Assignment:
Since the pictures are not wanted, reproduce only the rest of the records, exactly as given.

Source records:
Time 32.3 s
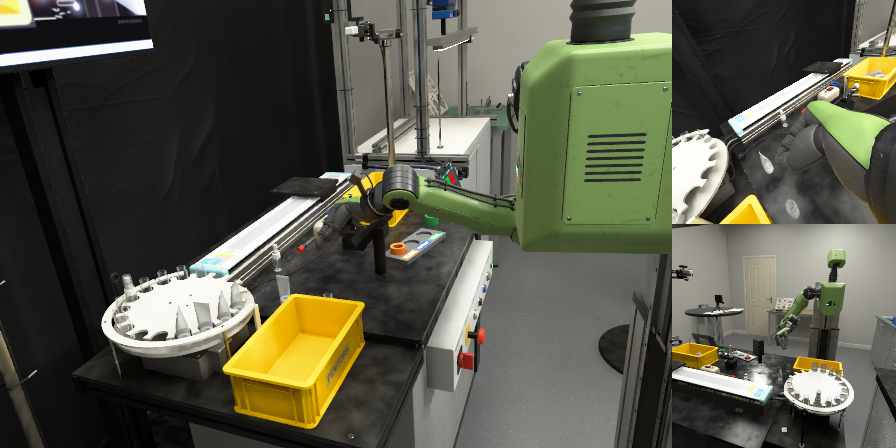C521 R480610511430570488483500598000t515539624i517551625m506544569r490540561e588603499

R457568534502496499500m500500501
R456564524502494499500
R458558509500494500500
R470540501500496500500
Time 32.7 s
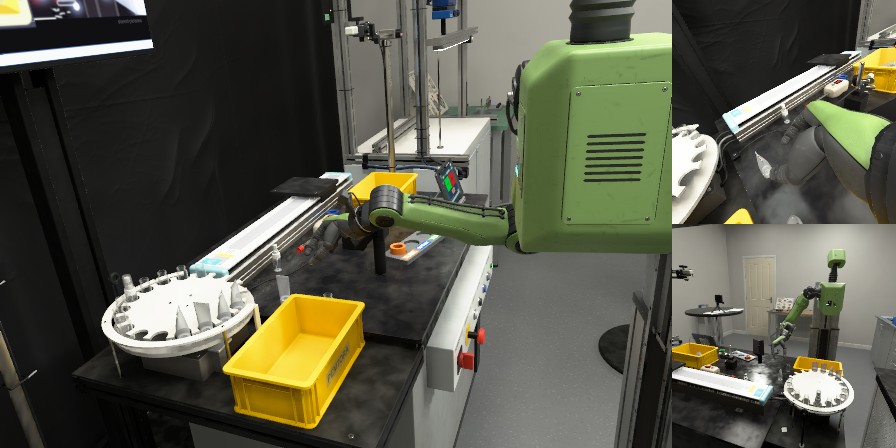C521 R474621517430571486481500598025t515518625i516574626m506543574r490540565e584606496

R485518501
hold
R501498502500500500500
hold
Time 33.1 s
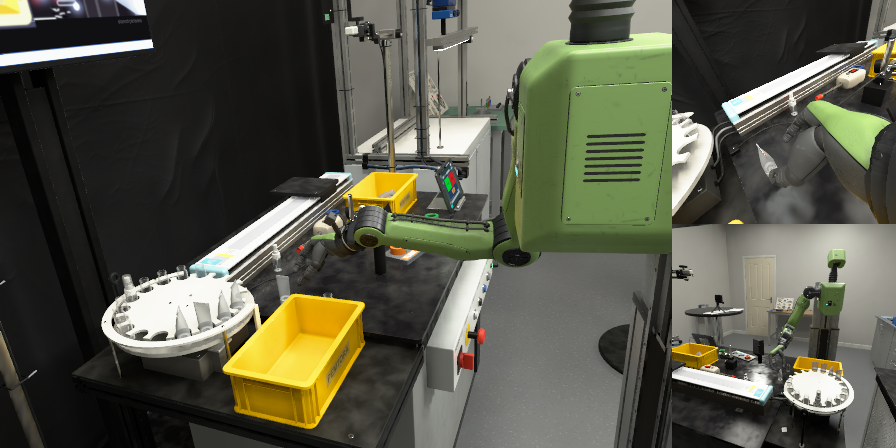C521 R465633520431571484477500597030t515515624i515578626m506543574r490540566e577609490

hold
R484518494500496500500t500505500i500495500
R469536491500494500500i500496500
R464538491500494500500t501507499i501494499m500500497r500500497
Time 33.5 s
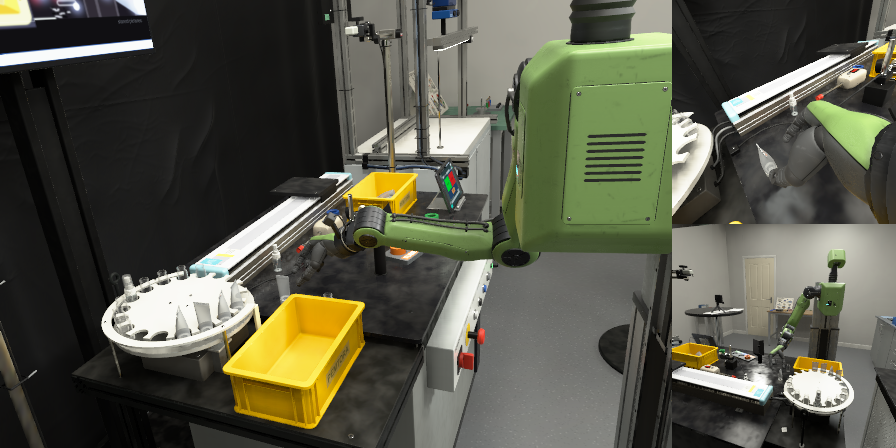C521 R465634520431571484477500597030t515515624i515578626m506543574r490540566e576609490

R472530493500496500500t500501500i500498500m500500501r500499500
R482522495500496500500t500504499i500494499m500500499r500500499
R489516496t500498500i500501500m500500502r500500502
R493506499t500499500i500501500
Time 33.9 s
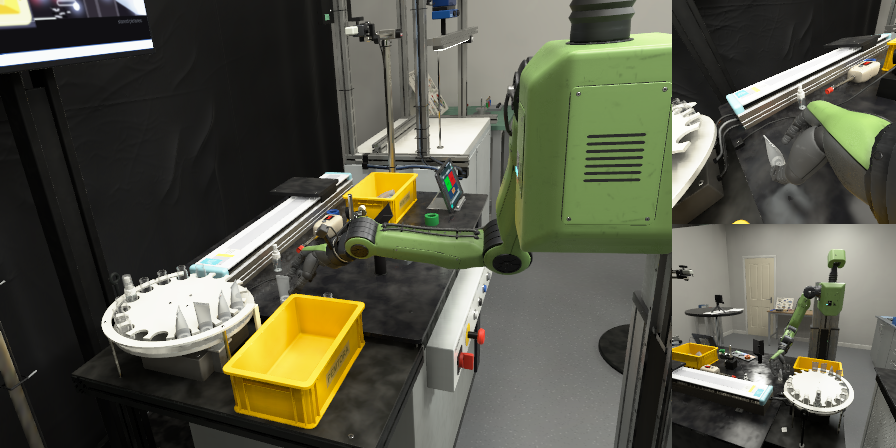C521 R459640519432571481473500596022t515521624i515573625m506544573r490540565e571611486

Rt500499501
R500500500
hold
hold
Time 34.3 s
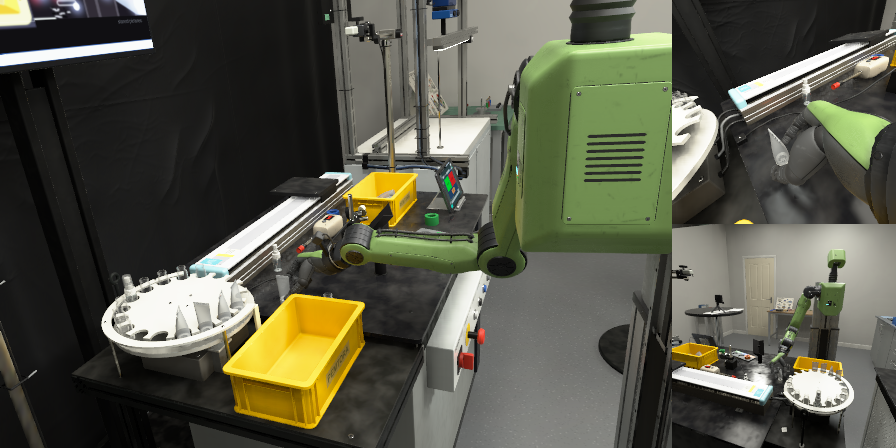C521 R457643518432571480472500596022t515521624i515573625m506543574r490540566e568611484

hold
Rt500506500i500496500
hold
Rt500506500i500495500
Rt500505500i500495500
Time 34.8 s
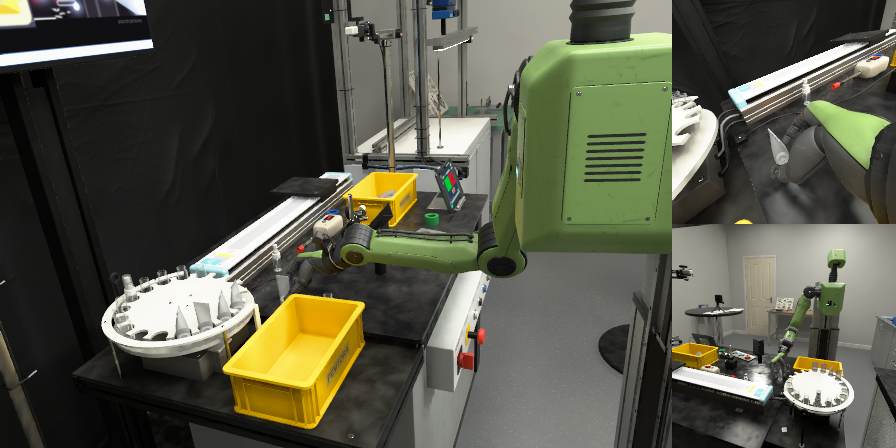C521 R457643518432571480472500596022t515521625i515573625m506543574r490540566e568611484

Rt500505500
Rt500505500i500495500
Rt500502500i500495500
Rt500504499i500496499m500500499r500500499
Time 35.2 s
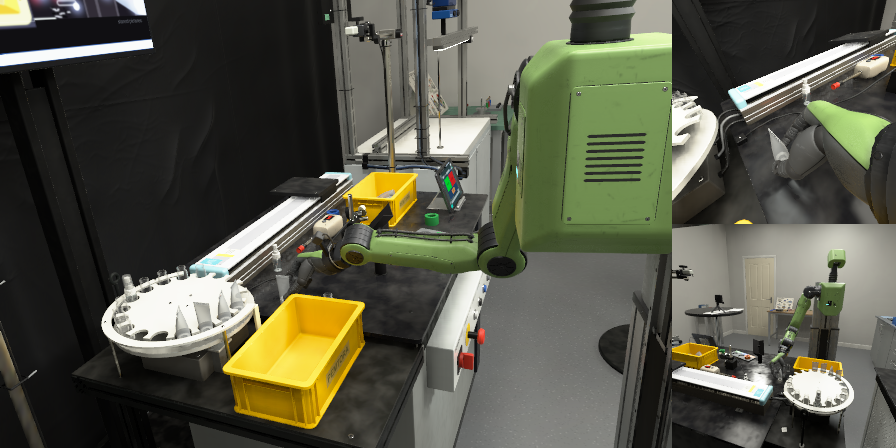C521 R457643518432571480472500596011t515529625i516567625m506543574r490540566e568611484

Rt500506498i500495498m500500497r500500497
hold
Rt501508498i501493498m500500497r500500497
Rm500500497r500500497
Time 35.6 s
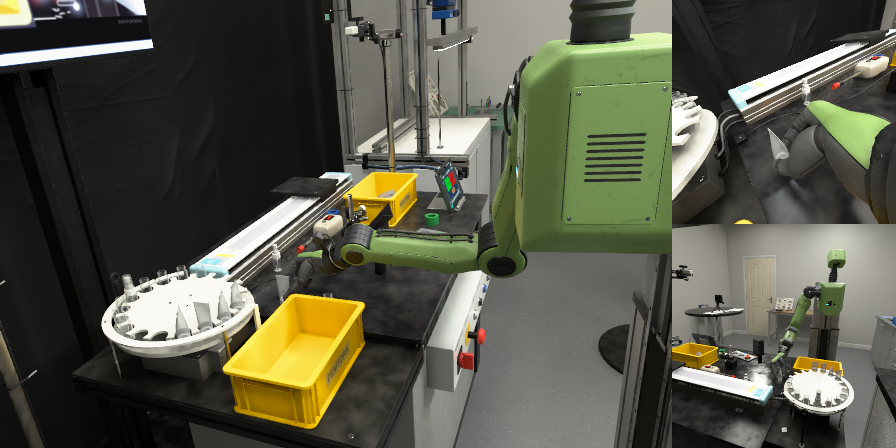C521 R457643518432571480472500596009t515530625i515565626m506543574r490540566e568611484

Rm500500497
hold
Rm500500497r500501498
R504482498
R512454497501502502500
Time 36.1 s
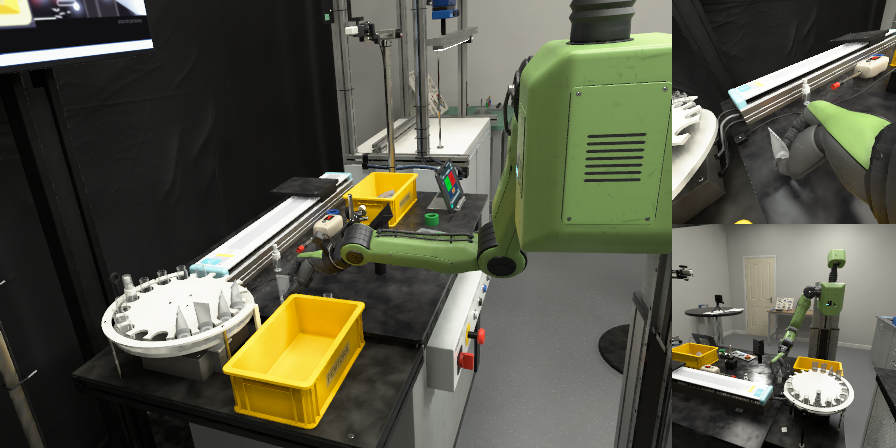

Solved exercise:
Time 32.3 s
C521 R480610511430570488483500598000t515539624i517551625m506544569r490540561e588603499

R457568534502496499500m500500501
R456564524502494499500
R458558509500494500500
R470540501500496500500
Time 32.7 s
C521 R474621517430571486481500598025t515518625i516574626m506543574r490540565e584606496

R485518501
hold
R501498502500500500500
hold
Time 33.1 s
C521 R465633520431571484477500597030t515515624i515578626m506543574r490540566e577609490

hold
R484518494500496500500t500505500i500495500
R469536491500494500500i500496500
R464538491500494500500t501507499i501494499m500500497r500500497
Time 33.5 s
C521 R465634520431571484477500597030t515515624i515578626m506543574r490540566e576609490

R472530493500496500500t500501500i500498500m500500501r500499500
R482522495500496500500t500504499i500494499m500500499r500500499
R489516496t500498500i500501500m500500502r500500502
R493506499t500499500i500501500
Time 33.9 s
C521 R459640519432571481473500596022t515521624i515573625m506544573r490540565e571611486

Rt500499501
R500500500
hold
hold
Time 34.3 s
C521 R457643518432571480472500596022t515521624i515573625m506543574r490540566e568611484

hold
Rt500506500i500496500
hold
Rt500506500i500495500
Rt500505500i500495500
Time 34.8 s
C521 R457643518432571480472500596022t515521625i515573625m506543574r490540566e568611484

Rt500505500
Rt500505500i500495500
Rt500502500i500495500
Rt500504499i500496499m500500499r500500499
Time 35.2 s
C521 R457643518432571480472500596011t515529625i516567625m506543574r490540566e568611484

Rt500506498i500495498m500500497r500500497
hold
Rt501508498i501493498m500500497r500500497
Rm500500497r500500497
Time 35.6 s
C521 R457643518432571480472500596009t515530625i515565626m506543574r490540566e568611484

Rm500500497
hold
Rm500500497r500501498
R504482498
R512454497501502502500
Time 36.1 s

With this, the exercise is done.